Pembahasan mengenai jenis-jenis pola candlestick ini membutuhkan waktu yang cukup panjang, tetapi akan sangat bermanfaat untuk digunakan saat kita akan mengambil aksi dalam trading forex. Selain itu, karena metode candlestick diadopsi dari ilmu analisa teknikal Jepang, banyak pula istilah-istilah dari negeri Sakura tersebut yang digunakan.


Pola Candlestick Single

Sesuai namanya, single alias tidak ada pasangan. Pola candlestick tunggal ini terdiri dari satu ruas dan paling mudah untuk dilihat.
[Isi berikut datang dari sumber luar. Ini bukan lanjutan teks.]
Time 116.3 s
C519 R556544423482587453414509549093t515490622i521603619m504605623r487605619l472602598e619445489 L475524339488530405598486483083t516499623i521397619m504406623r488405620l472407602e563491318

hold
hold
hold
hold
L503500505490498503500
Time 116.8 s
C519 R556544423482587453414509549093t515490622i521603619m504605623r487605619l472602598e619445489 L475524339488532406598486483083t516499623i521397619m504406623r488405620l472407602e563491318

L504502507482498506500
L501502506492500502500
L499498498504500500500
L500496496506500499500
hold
Yang termasuk dalam jenis pola candlestick single antara lain:


1. Spinning Top

Sinyal: Bullish atau Bearish tergantung posisi harga Open dan Close pada candle.
Akurasi: Rendah-Moderat.

Ciri khas Spinning Top adalah memiliki dua shadow memanjang di bagian atas dan bawah dengan body yang kecil. Ketidakpastian antara buyer dan seller menjadi fokus utama dalam candle ini. Grafik ini biasanya dianggap netral, karena dalam periode tersebut terjadi kebuntuan. Namun, perlu diperhatikan kapan waktu dari Spinning Top ini muncul. Jika muncul saat uptrend, artinya lebih banyak seller di pasar. Sebaliknya, jumlah buyer yang lebih banyak direpresentasikan oleh Spinning Top yang muncul saat downtrend.
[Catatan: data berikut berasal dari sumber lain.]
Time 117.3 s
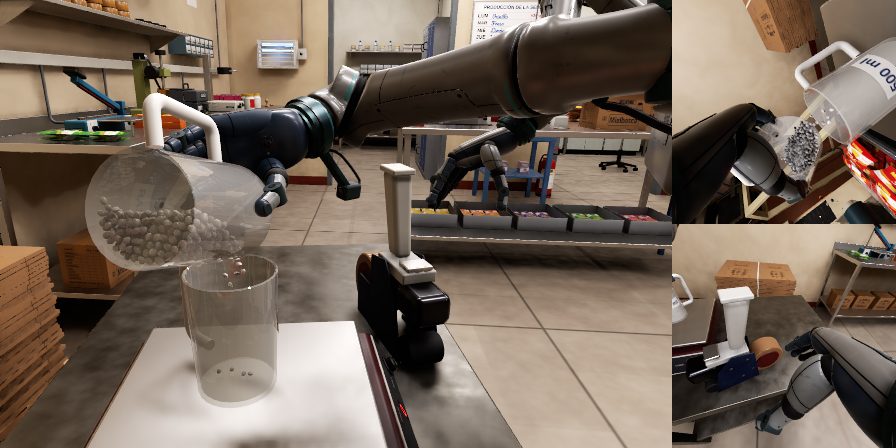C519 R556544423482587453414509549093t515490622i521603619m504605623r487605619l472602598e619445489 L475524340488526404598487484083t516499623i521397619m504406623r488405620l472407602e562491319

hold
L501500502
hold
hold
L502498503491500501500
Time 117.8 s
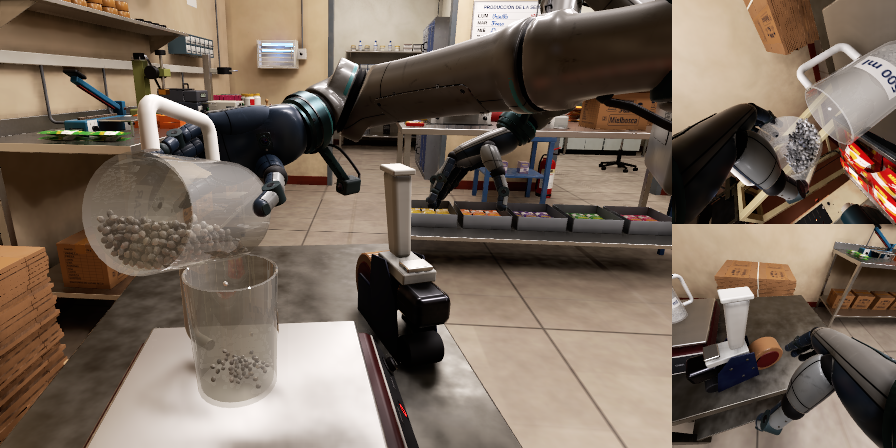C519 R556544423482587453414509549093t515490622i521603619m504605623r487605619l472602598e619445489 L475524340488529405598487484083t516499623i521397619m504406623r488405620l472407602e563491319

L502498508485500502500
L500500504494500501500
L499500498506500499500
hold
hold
Pola Candlestick Spinning Top


2. Marubozu

Sinyal: Bullish atau Bearish tergantung posisi harga Open dan Close pada candle.
Akurasi: Tinggi.

Secara harfiah, Marubozu artinya "si kepala botak". Di jenis pola candlestick yang satu ini, kita akan bertemu dengan body candle yang tidak mempunyai shadow, baik atas ataupun bawah. Sehingga hanya terlihat seperti kepala tanpa rambut. Marubozu menunjukkan sinyal pergerakan kuat dari salah satu sisi (buyer atau seller) yang kemungkinan akan berlangsung sampai beberapa periode ke depan. 

Marubozu Bullish dan Bearish


Pada Marubozu Bullish, harga Close selalu lebih tinggi dari Open, dan candle sama sekali tak bersumbu. Sedangkan pada Marubozu Bearish, harga Close selalu lebih rendah dari Open, tanpa sumbu.

>>> Baca juga: Cara Menggunakan Pola Candlestick Marubozu


3. Doji

Sinyal: Konsolidasi.
Akurasi: Moderat-Tinggi.

Mirip dengan pola candlestick Spinning Top, tetapi pola Doji memiliki karakteristik yang lebih kompleks. Candlestick Doji memiliki body yang sangat tipis, bahkan hanya terlihat seperti garis, lantaran harga Open dan Close yang sama. Hal ini disebabkan karena antara seller dan buyer tidak ada yang mampu memegang kendali.

4 Tipe Candlestick Doji


Doji dibagi menjadi empat tipe, yaitu: Long Legged Doji, Dragonfly Doji, Gravestone Doji serta Four Price Doji. Namun, secara umum, Doji merupakan sinyal konsolidasi, dan untuk mengetahui kepastian arah pergerakan harga selanjutnya diperlukan konfirmasi dari bar candlestick berikutnya setelah doji. 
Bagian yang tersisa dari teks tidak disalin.